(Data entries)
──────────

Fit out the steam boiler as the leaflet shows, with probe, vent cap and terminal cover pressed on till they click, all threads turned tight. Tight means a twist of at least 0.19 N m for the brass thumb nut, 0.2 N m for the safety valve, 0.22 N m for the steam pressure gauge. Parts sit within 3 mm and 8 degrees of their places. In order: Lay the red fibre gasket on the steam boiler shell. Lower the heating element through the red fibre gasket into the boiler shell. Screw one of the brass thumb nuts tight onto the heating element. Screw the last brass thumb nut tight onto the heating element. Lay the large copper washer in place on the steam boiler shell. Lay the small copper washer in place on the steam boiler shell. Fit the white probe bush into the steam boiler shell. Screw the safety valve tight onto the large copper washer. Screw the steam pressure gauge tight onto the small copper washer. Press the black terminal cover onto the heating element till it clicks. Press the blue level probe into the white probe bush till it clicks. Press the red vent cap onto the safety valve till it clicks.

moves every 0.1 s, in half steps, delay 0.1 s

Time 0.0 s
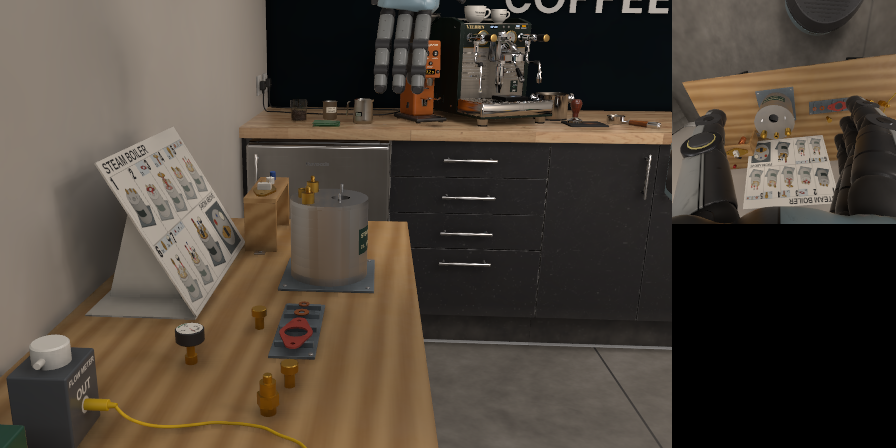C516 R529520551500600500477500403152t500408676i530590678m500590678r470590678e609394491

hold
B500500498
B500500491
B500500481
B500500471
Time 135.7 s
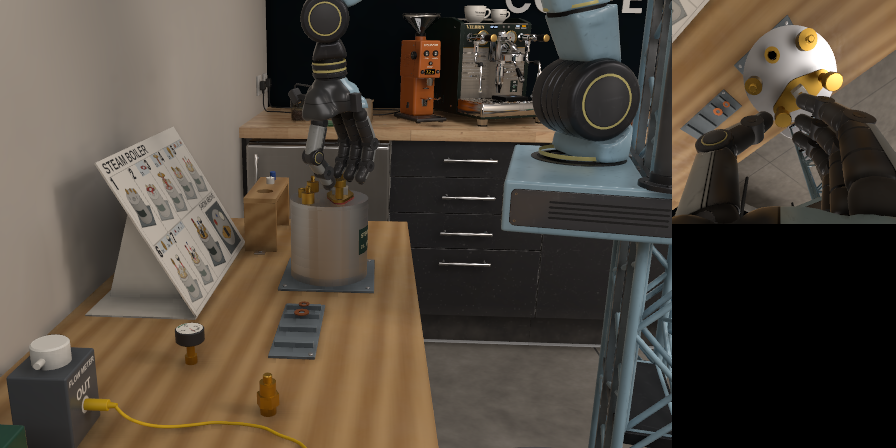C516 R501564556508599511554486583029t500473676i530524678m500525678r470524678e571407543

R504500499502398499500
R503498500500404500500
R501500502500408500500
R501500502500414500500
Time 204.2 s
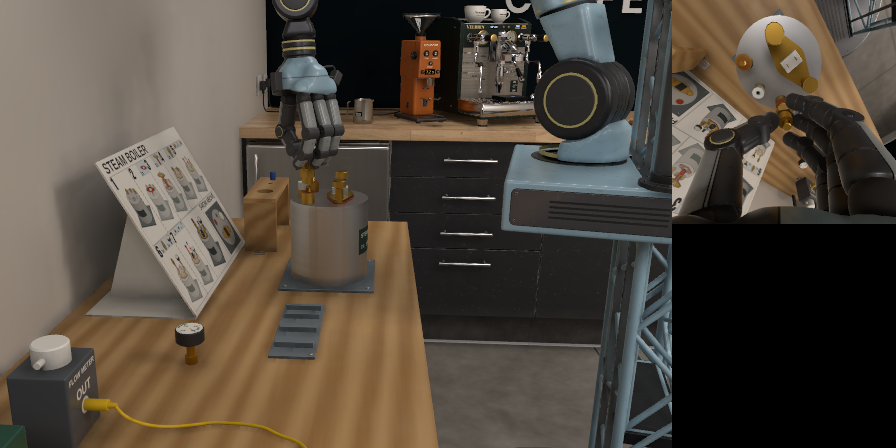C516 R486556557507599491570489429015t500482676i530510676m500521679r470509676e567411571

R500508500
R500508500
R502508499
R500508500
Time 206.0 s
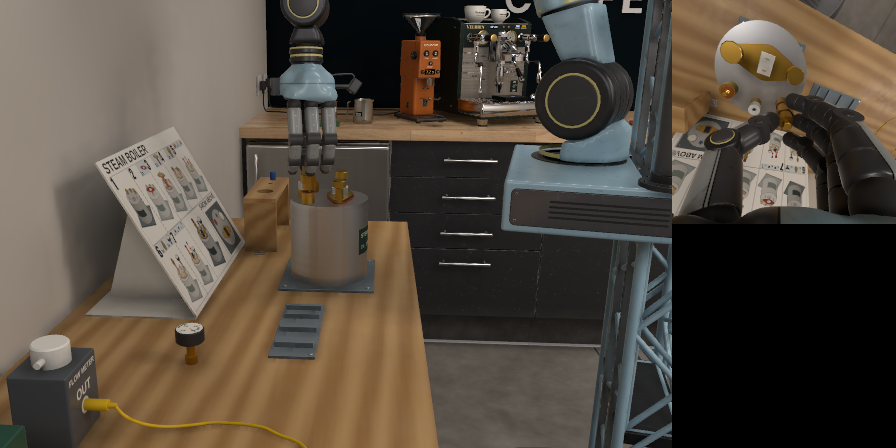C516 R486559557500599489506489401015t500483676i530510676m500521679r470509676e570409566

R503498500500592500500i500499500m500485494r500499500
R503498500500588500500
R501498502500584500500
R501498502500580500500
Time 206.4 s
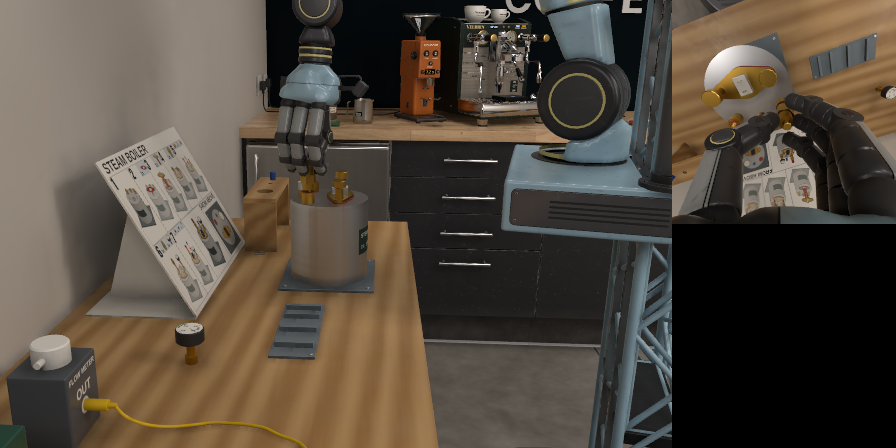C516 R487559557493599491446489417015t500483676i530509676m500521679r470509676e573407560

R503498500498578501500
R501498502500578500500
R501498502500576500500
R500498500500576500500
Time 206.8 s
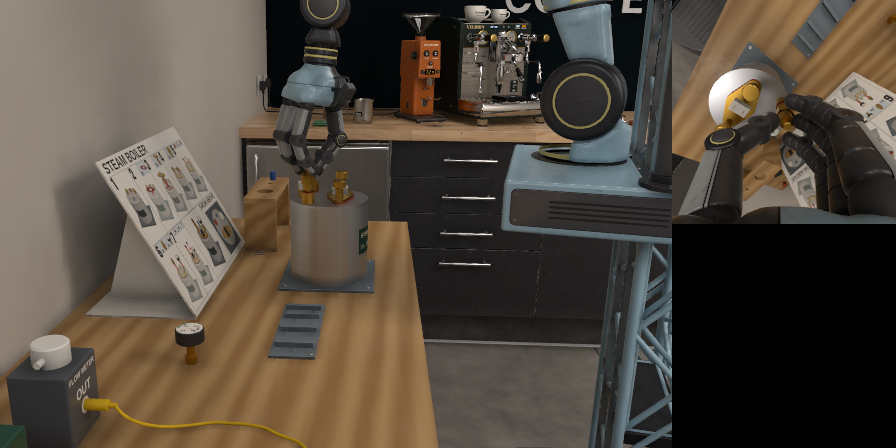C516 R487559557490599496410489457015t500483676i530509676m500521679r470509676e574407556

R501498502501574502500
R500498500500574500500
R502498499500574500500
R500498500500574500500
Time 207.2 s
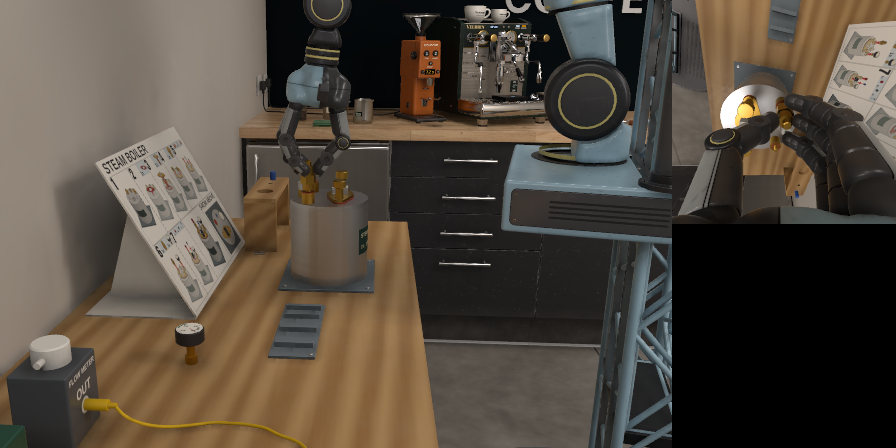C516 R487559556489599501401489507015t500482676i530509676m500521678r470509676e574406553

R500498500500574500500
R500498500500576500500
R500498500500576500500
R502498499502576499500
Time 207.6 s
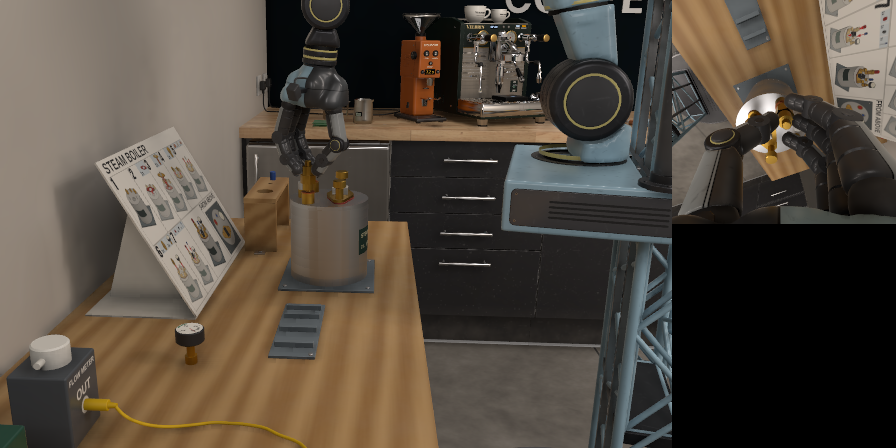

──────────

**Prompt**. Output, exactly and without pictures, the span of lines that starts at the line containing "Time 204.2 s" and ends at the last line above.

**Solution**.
Time 204.2 s
C516 R486556557507599491570489429015t500482676i530510676m500521679r470509676e567411571

R500508500
R500508500
R502508499
R500508500
Time 206.0 s
C516 R486559557500599489506489401015t500483676i530510676m500521679r470509676e570409566

R503498500500592500500i500499500m500485494r500499500
R503498500500588500500
R501498502500584500500
R501498502500580500500
Time 206.4 s
C516 R487559557493599491446489417015t500483676i530509676m500521679r470509676e573407560

R503498500498578501500
R501498502500578500500
R501498502500576500500
R500498500500576500500
Time 206.8 s
C516 R487559557490599496410489457015t500483676i530509676m500521679r470509676e574407556

R501498502501574502500
R500498500500574500500
R502498499500574500500
R500498500500574500500
Time 207.2 s
C516 R487559556489599501401489507015t500482676i530509676m500521678r470509676e574406553

R500498500500574500500
R500498500500576500500
R500498500500576500500
R502498499502576499500
Time 207.6 s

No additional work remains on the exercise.